Miscellaneous

An Ordered Response Model of Test Cricket Performance - summary

This research paper puts an economic model to use in analysing the results of test match cricket

Professor Robert Brooks, Professor Robert Faff, David Sokulsky
17-Feb-2000
Executive Summary
This research paper puts an economic model to use in analysing the results of test match cricket. Three aspects of test cricket are considered: firstly predicting the outcomes of test match cricket, secondly identifying what style of cricket each nation played, and thirdly determining who had a legitimate claim to the title of world champion. All data used for this analysis was taken from the `CricInfo' web-site, and incorporated test matches between the nine test playing nations over the period 1994 to 1999.
The application of the model used could be considered successful as it correctly predicted 71 percent of test match outcomes.
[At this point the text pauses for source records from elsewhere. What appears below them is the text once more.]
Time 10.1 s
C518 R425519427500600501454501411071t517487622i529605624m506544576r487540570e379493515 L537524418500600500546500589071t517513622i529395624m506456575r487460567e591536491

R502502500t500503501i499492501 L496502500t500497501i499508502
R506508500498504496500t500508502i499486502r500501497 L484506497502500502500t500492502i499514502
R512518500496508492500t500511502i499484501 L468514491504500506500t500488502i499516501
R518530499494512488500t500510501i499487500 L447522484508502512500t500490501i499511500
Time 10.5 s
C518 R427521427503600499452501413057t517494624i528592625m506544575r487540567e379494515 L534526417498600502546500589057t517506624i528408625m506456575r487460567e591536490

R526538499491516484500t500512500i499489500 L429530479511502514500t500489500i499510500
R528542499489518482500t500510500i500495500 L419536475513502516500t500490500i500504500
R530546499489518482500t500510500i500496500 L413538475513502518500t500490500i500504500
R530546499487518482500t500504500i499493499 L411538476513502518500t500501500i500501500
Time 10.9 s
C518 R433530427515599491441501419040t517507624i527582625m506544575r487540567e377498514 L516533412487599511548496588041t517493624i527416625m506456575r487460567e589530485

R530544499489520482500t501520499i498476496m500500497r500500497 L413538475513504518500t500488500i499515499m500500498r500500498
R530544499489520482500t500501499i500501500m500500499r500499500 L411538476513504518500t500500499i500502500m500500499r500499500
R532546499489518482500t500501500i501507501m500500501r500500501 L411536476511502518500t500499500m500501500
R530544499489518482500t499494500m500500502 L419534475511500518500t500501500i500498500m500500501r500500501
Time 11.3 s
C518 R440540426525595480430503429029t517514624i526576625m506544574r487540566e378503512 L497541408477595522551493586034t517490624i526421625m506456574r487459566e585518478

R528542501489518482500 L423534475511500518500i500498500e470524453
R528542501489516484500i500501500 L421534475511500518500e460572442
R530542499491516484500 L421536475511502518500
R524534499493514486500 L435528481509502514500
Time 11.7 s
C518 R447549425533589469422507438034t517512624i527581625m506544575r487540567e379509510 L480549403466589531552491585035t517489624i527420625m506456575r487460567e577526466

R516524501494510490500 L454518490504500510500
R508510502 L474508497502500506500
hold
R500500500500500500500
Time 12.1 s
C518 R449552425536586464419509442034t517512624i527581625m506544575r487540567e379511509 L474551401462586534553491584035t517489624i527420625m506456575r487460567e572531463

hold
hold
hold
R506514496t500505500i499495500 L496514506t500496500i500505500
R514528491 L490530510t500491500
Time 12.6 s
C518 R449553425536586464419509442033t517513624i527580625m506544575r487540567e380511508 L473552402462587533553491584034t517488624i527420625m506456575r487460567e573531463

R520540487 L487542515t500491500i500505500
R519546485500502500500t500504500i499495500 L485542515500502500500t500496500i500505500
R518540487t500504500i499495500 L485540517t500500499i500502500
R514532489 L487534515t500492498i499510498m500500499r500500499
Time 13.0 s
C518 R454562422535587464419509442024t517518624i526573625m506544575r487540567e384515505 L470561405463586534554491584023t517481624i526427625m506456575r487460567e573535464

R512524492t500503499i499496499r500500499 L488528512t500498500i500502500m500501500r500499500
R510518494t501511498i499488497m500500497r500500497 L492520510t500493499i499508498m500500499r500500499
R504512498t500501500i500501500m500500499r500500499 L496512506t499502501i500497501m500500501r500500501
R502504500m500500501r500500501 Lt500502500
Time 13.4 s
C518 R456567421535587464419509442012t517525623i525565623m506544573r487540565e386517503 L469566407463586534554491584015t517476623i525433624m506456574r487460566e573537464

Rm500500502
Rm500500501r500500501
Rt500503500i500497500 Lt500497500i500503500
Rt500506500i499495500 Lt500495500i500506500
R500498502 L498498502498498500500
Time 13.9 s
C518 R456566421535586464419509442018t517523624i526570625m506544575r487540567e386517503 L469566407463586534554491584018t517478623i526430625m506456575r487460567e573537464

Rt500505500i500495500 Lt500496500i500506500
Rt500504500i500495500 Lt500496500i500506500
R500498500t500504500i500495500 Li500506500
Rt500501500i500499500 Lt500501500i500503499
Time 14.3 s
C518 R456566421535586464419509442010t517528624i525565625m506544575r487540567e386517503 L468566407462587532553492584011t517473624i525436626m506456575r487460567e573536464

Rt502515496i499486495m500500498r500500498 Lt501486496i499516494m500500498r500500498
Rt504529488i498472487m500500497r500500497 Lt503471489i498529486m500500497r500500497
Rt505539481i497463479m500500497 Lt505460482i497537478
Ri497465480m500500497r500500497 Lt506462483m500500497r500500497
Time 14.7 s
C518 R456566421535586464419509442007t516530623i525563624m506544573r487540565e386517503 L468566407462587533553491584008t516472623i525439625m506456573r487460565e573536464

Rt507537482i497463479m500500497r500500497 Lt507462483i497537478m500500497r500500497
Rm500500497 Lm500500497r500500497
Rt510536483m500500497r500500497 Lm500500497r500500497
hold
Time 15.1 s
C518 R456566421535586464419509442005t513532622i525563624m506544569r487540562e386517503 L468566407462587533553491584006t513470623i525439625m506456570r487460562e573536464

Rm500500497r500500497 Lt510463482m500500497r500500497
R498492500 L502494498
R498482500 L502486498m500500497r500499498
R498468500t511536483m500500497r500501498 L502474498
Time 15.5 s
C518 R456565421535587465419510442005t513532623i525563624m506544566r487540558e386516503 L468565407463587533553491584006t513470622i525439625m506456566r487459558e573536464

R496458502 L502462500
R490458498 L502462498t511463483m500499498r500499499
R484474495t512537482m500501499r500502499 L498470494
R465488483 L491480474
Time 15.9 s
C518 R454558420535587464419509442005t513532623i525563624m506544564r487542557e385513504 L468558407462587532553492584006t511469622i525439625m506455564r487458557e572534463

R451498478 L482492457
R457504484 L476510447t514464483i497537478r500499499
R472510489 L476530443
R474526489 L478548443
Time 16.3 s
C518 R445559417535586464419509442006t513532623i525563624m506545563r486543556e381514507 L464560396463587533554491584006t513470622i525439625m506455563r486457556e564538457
Separating out this aggregate figure reveals that 81 percent of test match losses were correctly predicted, compared with 75 percent of wins, and 57 percent of the draws.
By analysing the results on a country-by-country basis the model was most efficient in correctly predicted the outcomes for Zimbabwe (84 percent of the time), and Australia (82 percent of the time) India had the lowest level of correct predictions with the model only predicting their result in 55 percent of matches.
Another interesting issue is that Pakistan had the highest tendency to be involved in `unpredictable' matches or matches not correctly predicted by the model. Sri Lanka on the other hand had the highest tendency to be involved in predictable matches.
Four input measures were used in the analysis; batting performance (runs per wicket), bowling performance (opposition runs per wicket), batting strike rate (runs per wicket), and bowling strike rate (opposition runs per wicket). By analysing the test match results with respect to these inputs it is possible to identify five cricketing `styles' that the nine test playing nations could be classified into:
1. Batting and Bowling Performance- Pakistan, West Indies, and Zimbabwe;
2. Batting Performance- England, New Zealand, and India;
3. Bowling Performance- Australia;
4. Bowling Performance/ Batting Strike Rate- South Africa;
5. Bowling Performance/ Bowling Strike Rate- Sri Lanka.
The final aspect the paper looks at is determining who has a legitimate claim to the title of world champions. Two methods are used; firstly using the probability of winning and losing, and secondly using a `heavyweight clash' type analysis. If the team with the highest probability of winning, or the lowest probability of losing over the test period were deemed the champion then South Africa would have the title, followed by Australia second. South Africa has a 49 percent probability of winning and a 9 percent probability of losing compared to Australia's 41 percent and 11 percent respectively.
Using a `heavyweight clash' situation between the top two cricket nations, South Africa and Australia is somewhat different. During the test period the two nations played two series, Australia winning 2-1 in South Africa in 1996/97, and Australia winning 1-0 in Australia in 1997/98. In these six tests Australia's probability of winning was 74 percent, while South Africa only had a 5 percent probability of winning. By using this method the above result is reversed and Australia would be crowned as the champions.
This paper uncovered some interesting results and is an encouraging first paper. Outcomes suggest there is scope for implementing more complete model specifications and improving on the results that this simple model achieved. The paper highlights the benefit of applying detailed economic models in the analysis of cricket results at test, and potentially one-day level.